A meditation on embracing self-kindness
Being a kind person is essential to living. It is essential to having any type of relationship: a relationship with oneself, another person, cat, dog, cockatoo or alien. Superficially, this is obvious. Kindness is something that every child is taught to embody from the earliest days of their lives. But over time, kindness has become less emphasized, less remembered and less considered when making everyday choices. In fact, in many professional and competitive occupations and scenarios, kindness is often disregarded and seen as a hindrance, as it is understood that, well, nice guys finish last, and if you want to "get ahead" in life, niceness simply must take a back seat.
But when you put niceness in the back seat, soon enough it is completely out of your focus, out of your rear view mirror, and you begin to forget about it altogether –– you begin to forget its simple and preeminent power. And as the kindness fades, subsequently so does happiness, and it is too often that this correlation is overlooked.
It is imperative to remember kindness. Kindness toward yourself, to your family, to your best friend, to your arch nemesis, to someone you truly (and maybe rightfully) dislike, to the animals on the street, to those in pain, to those who could use compassion and to those who act as if they don't need anything at all. Kindness and compassion are key to having a positive outlook on life, and as cliché as it may seem, it starts with being kind to the one person whom you may somehow forget about: yourself.

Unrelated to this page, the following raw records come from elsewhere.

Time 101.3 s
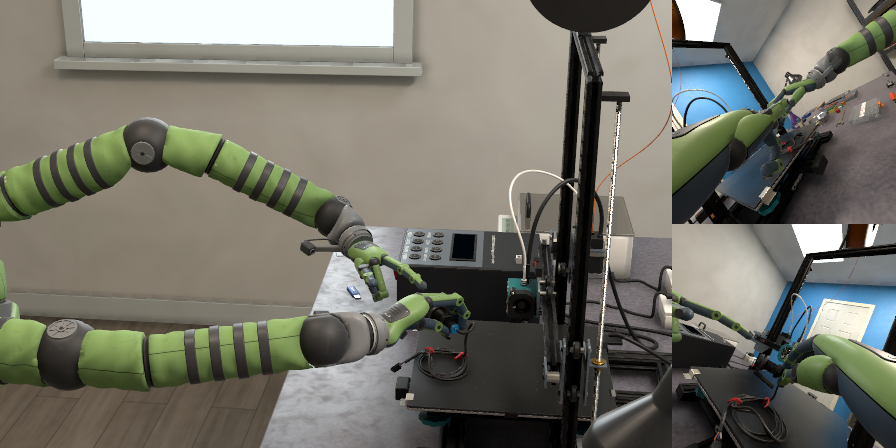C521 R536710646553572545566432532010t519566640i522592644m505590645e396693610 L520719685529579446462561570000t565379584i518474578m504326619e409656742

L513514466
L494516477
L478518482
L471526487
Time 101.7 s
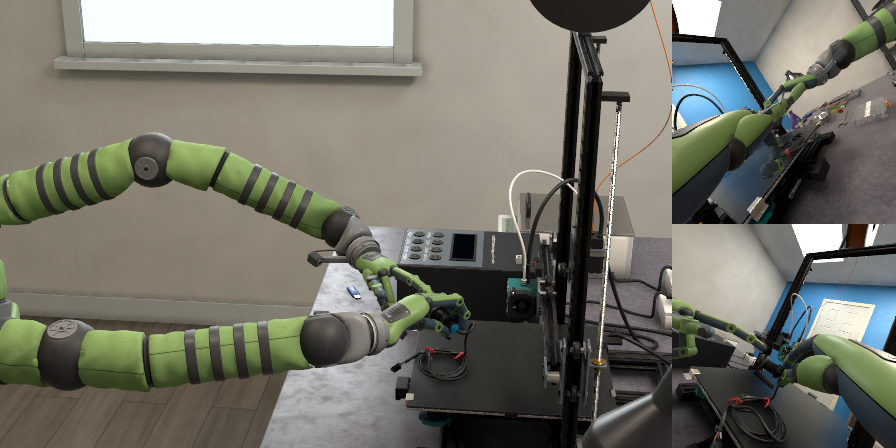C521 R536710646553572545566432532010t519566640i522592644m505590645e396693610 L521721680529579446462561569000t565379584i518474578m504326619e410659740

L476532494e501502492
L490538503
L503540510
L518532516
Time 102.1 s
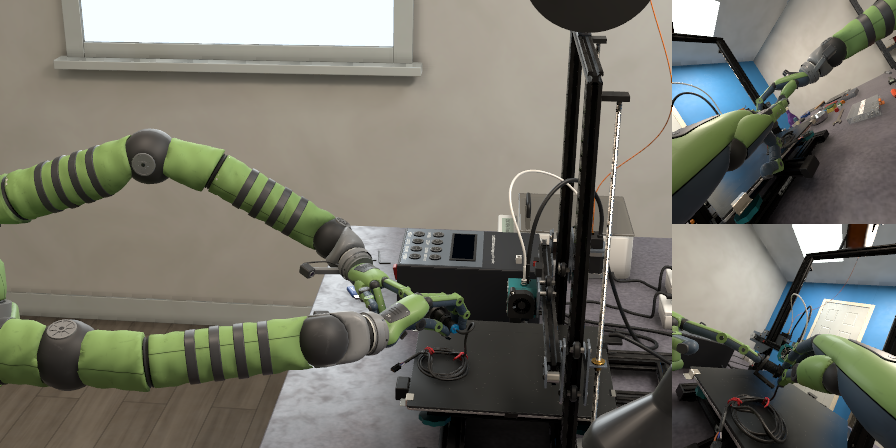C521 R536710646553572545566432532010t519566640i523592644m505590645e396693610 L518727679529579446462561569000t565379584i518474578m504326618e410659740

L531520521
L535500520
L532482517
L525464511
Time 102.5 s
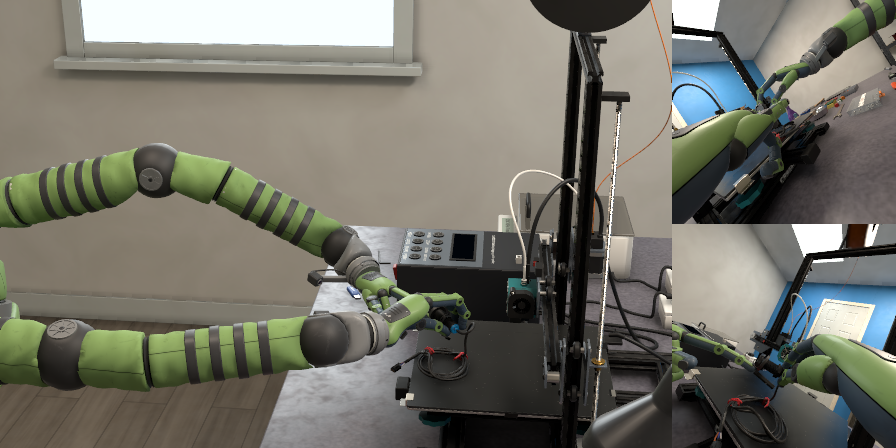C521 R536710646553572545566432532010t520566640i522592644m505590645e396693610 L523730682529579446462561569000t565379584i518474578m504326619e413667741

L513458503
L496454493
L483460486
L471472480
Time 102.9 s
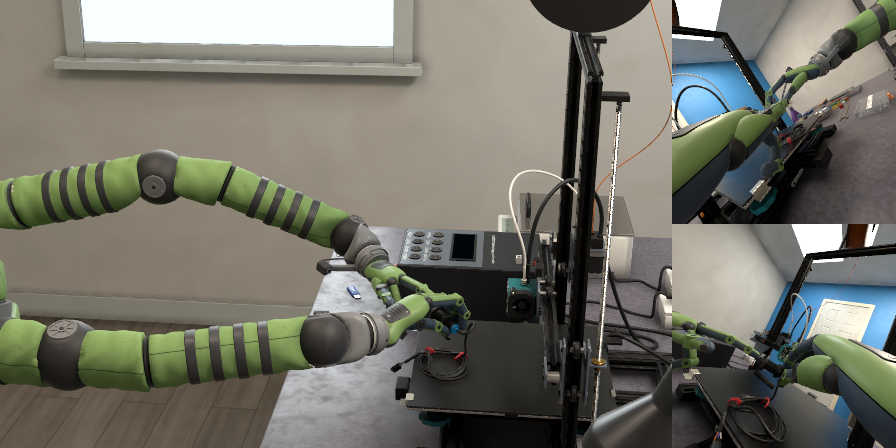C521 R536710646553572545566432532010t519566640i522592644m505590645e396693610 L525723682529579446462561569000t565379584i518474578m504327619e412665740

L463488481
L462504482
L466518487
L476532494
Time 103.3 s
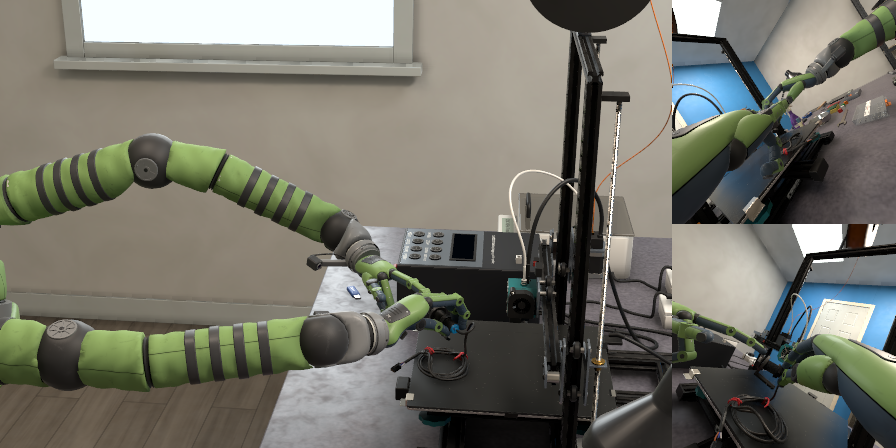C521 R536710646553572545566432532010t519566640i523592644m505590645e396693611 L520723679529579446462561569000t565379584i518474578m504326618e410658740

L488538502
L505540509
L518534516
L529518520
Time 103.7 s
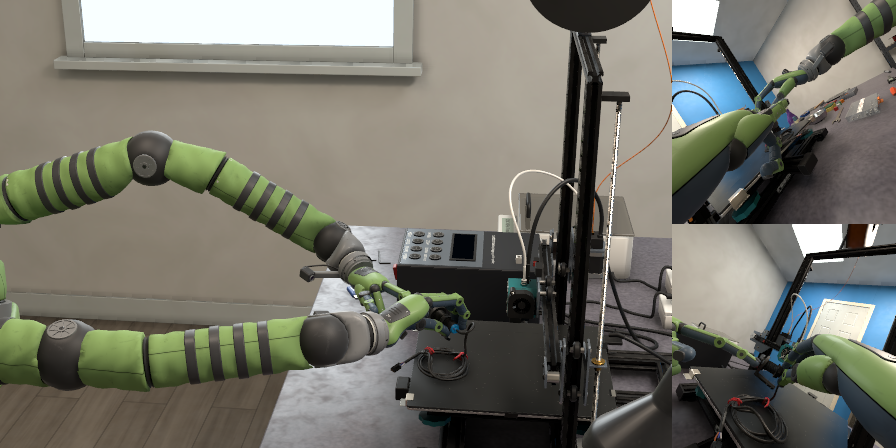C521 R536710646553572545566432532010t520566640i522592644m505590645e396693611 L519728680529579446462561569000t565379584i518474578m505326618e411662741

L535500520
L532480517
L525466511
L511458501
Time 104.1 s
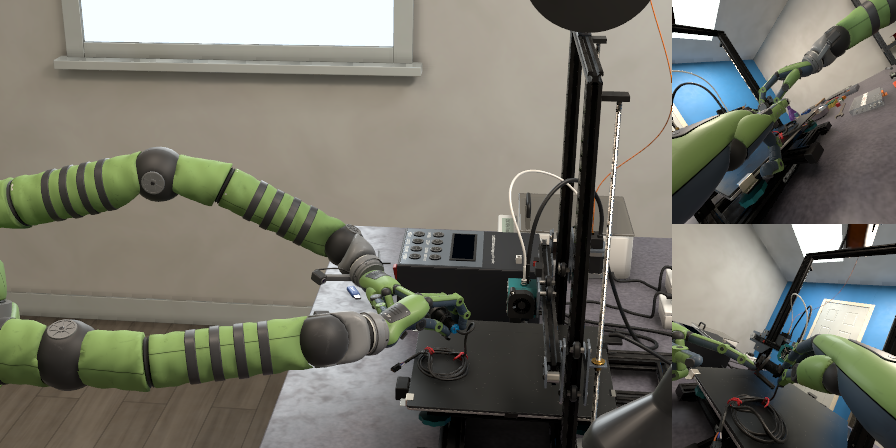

If you were compassionate to yourself about the many mistakes you have made and will make, if you were kind to yourself about feeling judgements or attractions toward others, if you are kind to yourself about the pain you are feeling (Feel it! It’s okay! It’s actually great to feel pain, and that is something people are not taught, and do not realize enough), or the happiness or proudness or depression or anxiety you are feeling, there is no doubt that you will be more compassionate and understanding of those around you. But, yes, it's fucking hard. That's no secret.
It starts with mindfulness. It starts with taking a mere few seconds out of your day to feel yourself breathe. Concentrating on all you are feeling, from the roots of your soles to the top of your crown, concentrating on everything you are thinking, and then dissolving those thoughts into nothing. Think back to the last time you just were simply “being.” When was the last time you allowed yourself to completely detach from the thoughts and emotions that consume your life, your being, your conscious? We can never expect to truly feel compassion for others, let alone ourselves, when we haven't taken the time to even try to understand what's really going on underneath the bullshit pressures and stresses of everyday.
Allow just a few seconds, a few minutes, a few hours (hey, knock yourself out) or whatever you've got the strength and time for, to just let yourself feel all the feelings. Let yourself know that it's okay to feel them, and breathe through it. It may end up being much easier or harder than you thought it would be; it may not seem like it is doing anything at all. But it is important to go there, or at least to try. Be with yourself. Be with your thoughts and your emotions. Feel them — really feel them.
Out of strong feelings of love and pain comes strength, art, maturity and wisdom. It helps you become a little less afraid of yourself, which can lead to successes in your personal life, in school, in relationships and in competitive settings. And when you’ve faced these daunting feelings, and confronted your own demons, you begin to understand why you feel the way you do, which leads to self sympathy. All too often, we do not consider being sympathetic to ourselves, but we deserve it. We really do. If everyone showed a little kindness, the world would be a better place for it.